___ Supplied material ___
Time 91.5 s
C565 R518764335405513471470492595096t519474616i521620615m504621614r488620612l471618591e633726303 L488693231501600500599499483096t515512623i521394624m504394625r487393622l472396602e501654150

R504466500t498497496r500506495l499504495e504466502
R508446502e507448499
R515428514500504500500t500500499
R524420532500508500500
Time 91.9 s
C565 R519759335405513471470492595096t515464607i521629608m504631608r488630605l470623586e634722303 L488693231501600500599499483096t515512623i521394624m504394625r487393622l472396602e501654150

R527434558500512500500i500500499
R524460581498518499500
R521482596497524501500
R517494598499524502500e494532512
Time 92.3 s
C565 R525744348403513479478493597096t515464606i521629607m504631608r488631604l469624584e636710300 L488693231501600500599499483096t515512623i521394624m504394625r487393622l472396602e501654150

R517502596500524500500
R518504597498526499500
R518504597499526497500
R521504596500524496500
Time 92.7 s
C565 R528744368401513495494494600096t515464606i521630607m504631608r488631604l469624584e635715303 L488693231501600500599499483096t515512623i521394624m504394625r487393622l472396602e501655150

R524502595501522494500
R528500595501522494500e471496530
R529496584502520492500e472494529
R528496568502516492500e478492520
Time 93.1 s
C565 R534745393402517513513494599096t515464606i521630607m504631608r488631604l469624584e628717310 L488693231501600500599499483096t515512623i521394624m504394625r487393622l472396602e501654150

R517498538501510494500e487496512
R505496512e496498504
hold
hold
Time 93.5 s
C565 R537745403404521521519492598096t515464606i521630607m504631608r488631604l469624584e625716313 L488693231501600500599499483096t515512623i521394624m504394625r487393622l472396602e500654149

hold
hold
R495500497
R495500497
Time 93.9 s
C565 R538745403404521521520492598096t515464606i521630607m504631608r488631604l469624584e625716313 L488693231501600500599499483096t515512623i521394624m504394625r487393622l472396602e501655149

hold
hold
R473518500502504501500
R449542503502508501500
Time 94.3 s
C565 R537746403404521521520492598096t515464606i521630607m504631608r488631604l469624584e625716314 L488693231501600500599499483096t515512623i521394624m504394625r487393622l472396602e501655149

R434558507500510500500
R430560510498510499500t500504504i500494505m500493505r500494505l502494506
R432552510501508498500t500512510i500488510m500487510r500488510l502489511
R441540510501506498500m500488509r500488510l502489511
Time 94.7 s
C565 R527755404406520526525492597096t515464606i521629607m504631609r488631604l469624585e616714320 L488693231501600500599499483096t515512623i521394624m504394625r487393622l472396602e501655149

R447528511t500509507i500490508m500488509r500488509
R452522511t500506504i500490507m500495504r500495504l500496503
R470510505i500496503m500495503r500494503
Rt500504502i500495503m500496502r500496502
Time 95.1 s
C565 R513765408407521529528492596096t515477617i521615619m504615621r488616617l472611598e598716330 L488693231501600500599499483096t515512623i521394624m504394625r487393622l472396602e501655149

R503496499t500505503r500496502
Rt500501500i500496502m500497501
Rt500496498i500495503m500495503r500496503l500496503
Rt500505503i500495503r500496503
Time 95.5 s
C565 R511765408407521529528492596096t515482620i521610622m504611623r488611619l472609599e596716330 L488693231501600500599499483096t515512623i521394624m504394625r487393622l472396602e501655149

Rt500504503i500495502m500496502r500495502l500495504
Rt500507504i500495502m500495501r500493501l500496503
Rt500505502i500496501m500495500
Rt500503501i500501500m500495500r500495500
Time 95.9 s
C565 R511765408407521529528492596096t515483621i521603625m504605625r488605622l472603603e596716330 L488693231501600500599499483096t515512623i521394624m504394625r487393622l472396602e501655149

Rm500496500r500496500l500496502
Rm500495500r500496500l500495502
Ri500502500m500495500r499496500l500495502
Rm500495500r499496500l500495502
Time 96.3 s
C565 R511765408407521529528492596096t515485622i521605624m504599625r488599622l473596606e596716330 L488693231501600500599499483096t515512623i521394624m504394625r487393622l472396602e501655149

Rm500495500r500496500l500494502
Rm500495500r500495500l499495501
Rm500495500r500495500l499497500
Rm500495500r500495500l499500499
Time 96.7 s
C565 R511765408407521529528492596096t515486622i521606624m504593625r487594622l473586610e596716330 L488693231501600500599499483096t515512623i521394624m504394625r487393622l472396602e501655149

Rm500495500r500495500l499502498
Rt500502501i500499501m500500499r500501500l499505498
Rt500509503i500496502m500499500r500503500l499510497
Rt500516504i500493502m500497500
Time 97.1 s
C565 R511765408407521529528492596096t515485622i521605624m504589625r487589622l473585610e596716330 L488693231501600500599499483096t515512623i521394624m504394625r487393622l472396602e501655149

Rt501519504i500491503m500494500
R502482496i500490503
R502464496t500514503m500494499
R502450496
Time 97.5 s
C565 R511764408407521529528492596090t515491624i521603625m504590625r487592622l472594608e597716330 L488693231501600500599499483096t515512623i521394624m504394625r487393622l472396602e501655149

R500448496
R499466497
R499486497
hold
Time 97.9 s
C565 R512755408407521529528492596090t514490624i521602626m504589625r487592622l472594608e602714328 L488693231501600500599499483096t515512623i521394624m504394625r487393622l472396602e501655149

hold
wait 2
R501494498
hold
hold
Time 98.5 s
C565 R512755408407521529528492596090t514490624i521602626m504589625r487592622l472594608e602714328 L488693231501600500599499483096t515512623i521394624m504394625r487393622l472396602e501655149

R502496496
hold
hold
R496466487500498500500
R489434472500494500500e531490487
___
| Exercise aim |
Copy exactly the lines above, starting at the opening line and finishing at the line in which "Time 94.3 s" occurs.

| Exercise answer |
Time 91.5 s
C565 R518764335405513471470492595096t519474616i521620615m504621614r488620612l471618591e633726303 L488693231501600500599499483096t515512623i521394624m504394625r487393622l472396602e501654150

R504466500t498497496r500506495l499504495e504466502
R508446502e507448499
R515428514500504500500t500500499
R524420532500508500500
Time 91.9 s
C565 R519759335405513471470492595096t515464607i521629608m504631608r488630605l470623586e634722303 L488693231501600500599499483096t515512623i521394624m504394625r487393622l472396602e501654150

R527434558500512500500i500500499
R524460581498518499500
R521482596497524501500
R517494598499524502500e494532512
Time 92.3 s
C565 R525744348403513479478493597096t515464606i521629607m504631608r488631604l469624584e636710300 L488693231501600500599499483096t515512623i521394624m504394625r487393622l472396602e501654150

R517502596500524500500
R518504597498526499500
R518504597499526497500
R521504596500524496500
Time 92.7 s
C565 R528744368401513495494494600096t515464606i521630607m504631608r488631604l469624584e635715303 L488693231501600500599499483096t515512623i521394624m504394625r487393622l472396602e501655150

R524502595501522494500
R528500595501522494500e471496530
R529496584502520492500e472494529
R528496568502516492500e478492520
Time 93.1 s
C565 R534745393402517513513494599096t515464606i521630607m504631608r488631604l469624584e628717310 L488693231501600500599499483096t515512623i521394624m504394625r487393622l472396602e501654150

R517498538501510494500e487496512
R505496512e496498504
hold
hold
Time 93.5 s
C565 R537745403404521521519492598096t515464606i521630607m504631608r488631604l469624584e625716313 L488693231501600500599499483096t515512623i521394624m504394625r487393622l472396602e500654149

hold
hold
R495500497
R495500497
Time 93.9 s
C565 R538745403404521521520492598096t515464606i521630607m504631608r488631604l469624584e625716313 L488693231501600500599499483096t515512623i521394624m504394625r487393622l472396602e501655149

hold
hold
R473518500502504501500
R449542503502508501500
Time 94.3 s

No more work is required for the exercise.